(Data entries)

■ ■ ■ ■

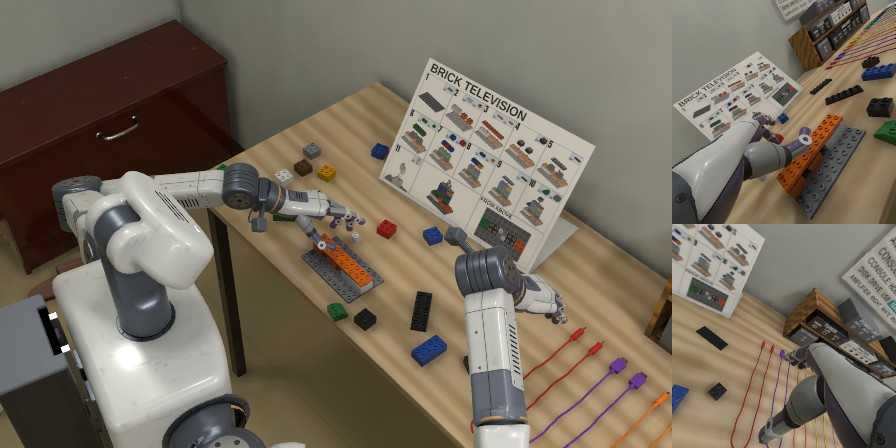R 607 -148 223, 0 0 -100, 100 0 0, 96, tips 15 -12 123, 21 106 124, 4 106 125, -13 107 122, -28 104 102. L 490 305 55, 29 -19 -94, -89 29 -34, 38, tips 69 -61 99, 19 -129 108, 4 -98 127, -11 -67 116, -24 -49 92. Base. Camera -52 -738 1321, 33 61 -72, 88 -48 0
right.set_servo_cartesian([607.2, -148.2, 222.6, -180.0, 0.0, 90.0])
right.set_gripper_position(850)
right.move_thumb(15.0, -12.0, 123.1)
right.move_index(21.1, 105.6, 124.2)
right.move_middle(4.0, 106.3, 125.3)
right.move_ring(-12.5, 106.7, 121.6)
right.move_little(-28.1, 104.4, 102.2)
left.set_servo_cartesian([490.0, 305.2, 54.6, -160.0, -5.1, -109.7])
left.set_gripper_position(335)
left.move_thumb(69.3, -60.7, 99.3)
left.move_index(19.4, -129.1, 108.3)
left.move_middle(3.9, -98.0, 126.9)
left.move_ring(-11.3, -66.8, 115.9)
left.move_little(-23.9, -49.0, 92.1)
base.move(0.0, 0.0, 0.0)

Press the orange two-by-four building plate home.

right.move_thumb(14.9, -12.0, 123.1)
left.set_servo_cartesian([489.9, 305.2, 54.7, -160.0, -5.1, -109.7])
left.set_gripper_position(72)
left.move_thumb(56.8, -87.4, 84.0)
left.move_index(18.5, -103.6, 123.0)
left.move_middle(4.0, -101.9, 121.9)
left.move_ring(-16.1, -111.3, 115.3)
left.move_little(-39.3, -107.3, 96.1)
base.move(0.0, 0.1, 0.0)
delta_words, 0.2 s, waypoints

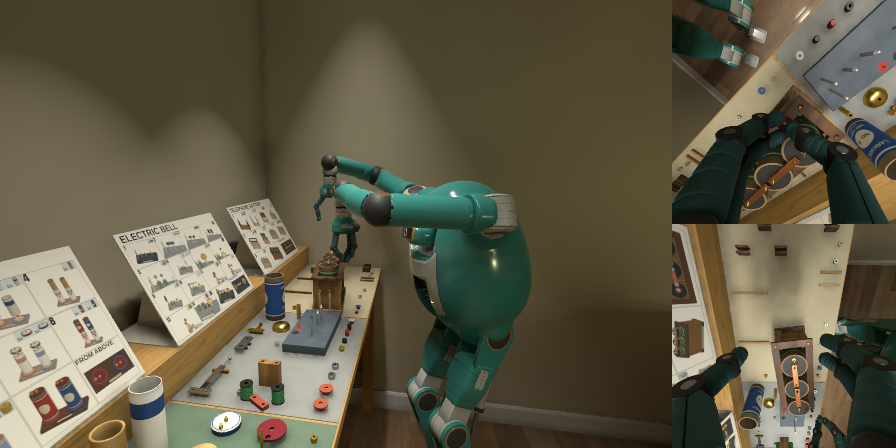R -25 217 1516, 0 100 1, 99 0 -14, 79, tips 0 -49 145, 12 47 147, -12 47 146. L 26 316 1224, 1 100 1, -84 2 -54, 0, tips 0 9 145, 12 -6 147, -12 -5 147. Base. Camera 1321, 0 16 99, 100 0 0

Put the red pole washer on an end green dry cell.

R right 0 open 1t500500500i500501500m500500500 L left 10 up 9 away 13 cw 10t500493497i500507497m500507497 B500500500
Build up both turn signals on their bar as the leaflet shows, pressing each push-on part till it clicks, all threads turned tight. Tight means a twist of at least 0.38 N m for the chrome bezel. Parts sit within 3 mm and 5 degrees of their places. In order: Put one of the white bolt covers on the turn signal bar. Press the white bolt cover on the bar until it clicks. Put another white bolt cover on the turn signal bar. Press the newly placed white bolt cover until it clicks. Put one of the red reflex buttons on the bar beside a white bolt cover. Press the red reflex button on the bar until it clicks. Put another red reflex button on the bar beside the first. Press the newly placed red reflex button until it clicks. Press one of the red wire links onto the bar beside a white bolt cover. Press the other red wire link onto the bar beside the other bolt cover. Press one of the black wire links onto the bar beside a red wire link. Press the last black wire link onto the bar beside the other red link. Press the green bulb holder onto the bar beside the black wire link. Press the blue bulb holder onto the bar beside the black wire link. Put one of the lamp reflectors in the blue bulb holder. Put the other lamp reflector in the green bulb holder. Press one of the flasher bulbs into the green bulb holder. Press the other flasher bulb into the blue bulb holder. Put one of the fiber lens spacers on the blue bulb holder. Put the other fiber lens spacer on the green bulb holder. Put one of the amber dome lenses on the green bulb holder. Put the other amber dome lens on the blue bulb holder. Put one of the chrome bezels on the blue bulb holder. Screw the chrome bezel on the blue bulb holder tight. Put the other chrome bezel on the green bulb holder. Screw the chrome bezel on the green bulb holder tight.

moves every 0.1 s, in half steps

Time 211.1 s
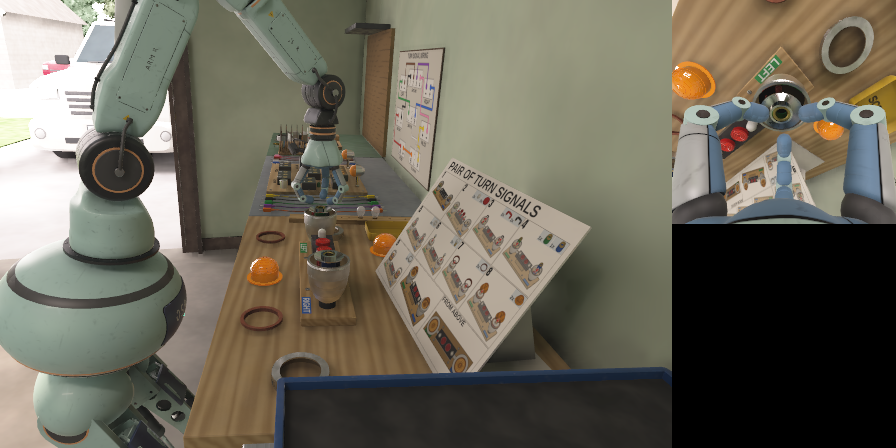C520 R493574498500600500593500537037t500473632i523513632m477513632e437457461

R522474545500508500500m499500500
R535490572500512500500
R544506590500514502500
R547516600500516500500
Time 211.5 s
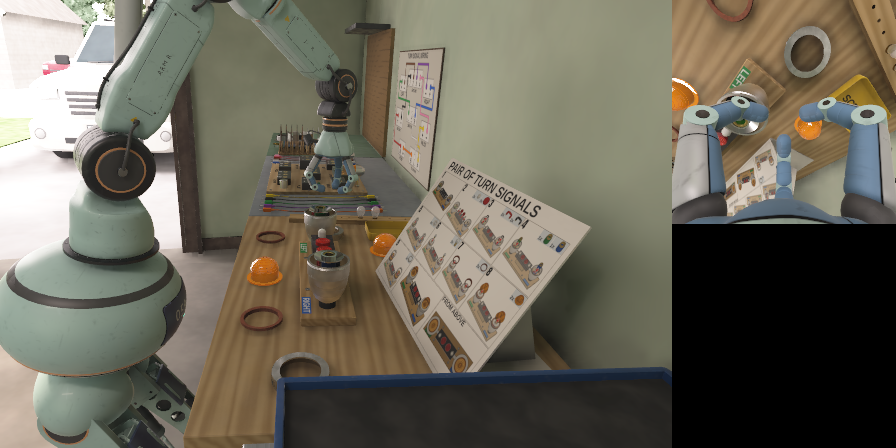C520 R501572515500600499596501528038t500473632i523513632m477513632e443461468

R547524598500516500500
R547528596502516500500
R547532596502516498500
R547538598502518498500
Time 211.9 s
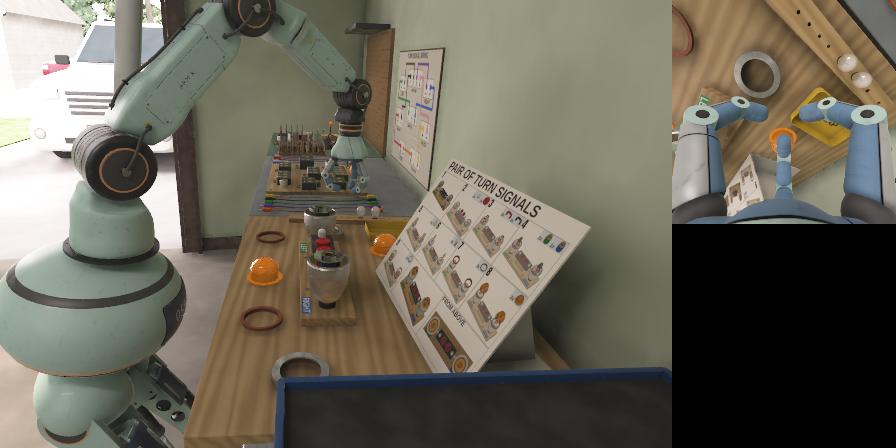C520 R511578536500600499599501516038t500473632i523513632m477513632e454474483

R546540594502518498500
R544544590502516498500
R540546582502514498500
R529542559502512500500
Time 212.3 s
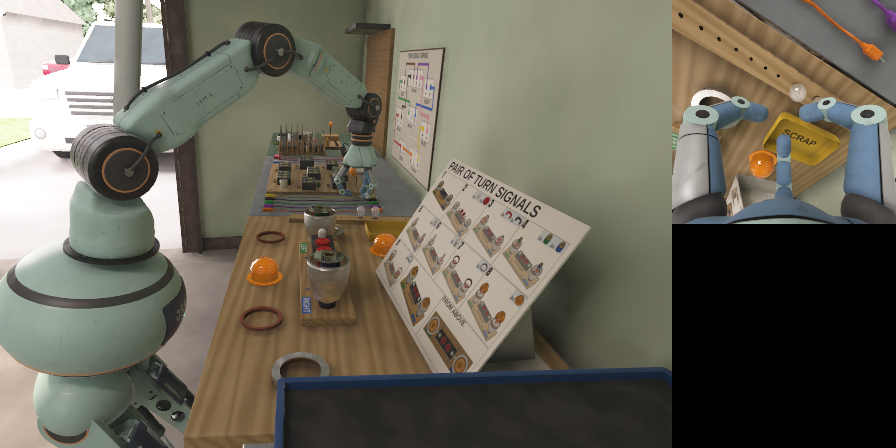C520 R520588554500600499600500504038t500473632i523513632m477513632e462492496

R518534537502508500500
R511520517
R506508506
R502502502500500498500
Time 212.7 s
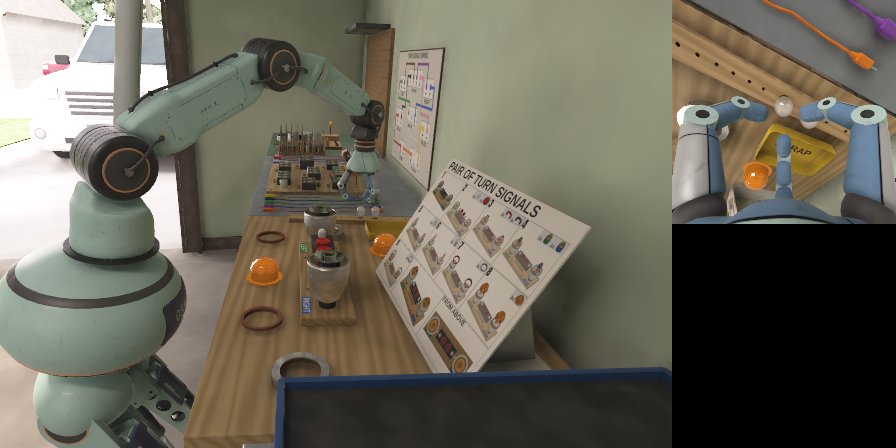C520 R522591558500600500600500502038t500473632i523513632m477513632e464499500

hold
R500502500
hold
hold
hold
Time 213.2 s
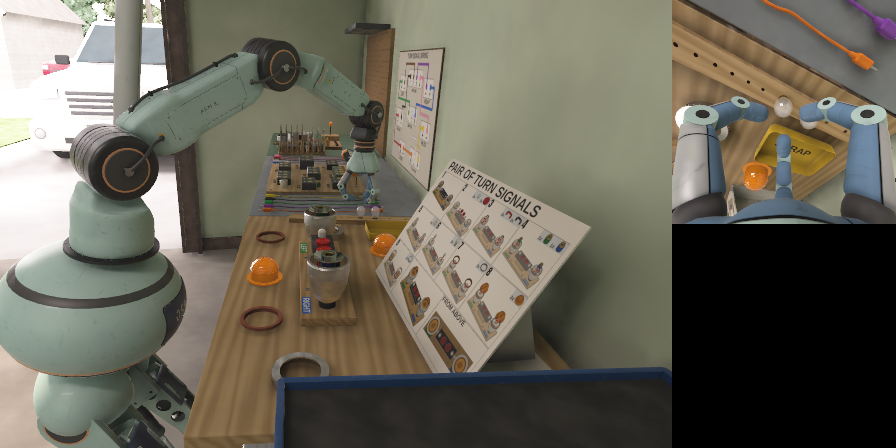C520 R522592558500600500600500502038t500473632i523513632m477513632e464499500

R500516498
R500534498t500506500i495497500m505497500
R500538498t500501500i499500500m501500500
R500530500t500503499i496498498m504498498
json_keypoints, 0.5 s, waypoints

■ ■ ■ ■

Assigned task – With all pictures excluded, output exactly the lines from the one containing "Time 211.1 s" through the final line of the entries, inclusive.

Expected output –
Time 211.1 s
C520 R493574498500600500593500537037t500473632i523513632m477513632e437457461

R522474545500508500500m499500500
R535490572500512500500
R544506590500514502500
R547516600500516500500
Time 211.5 s
C520 R501572515500600499596501528038t500473632i523513632m477513632e443461468

R547524598500516500500
R547528596502516500500
R547532596502516498500
R547538598502518498500
Time 211.9 s
C520 R511578536500600499599501516038t500473632i523513632m477513632e454474483

R546540594502518498500
R544544590502516498500
R540546582502514498500
R529542559502512500500
Time 212.3 s
C520 R520588554500600499600500504038t500473632i523513632m477513632e462492496

R518534537502508500500
R511520517
R506508506
R502502502500500498500
Time 212.7 s
C520 R522591558500600500600500502038t500473632i523513632m477513632e464499500

hold
R500502500
hold
hold
hold
Time 213.2 s
C520 R522592558500600500600500502038t500473632i523513632m477513632e464499500

R500516498
R500534498t500506500i495497500m505497500
R500538498t500501500i499500500m501500500
R500530500t500503499i496498498m504498498
json_keypoints, 0.5 s, waypoints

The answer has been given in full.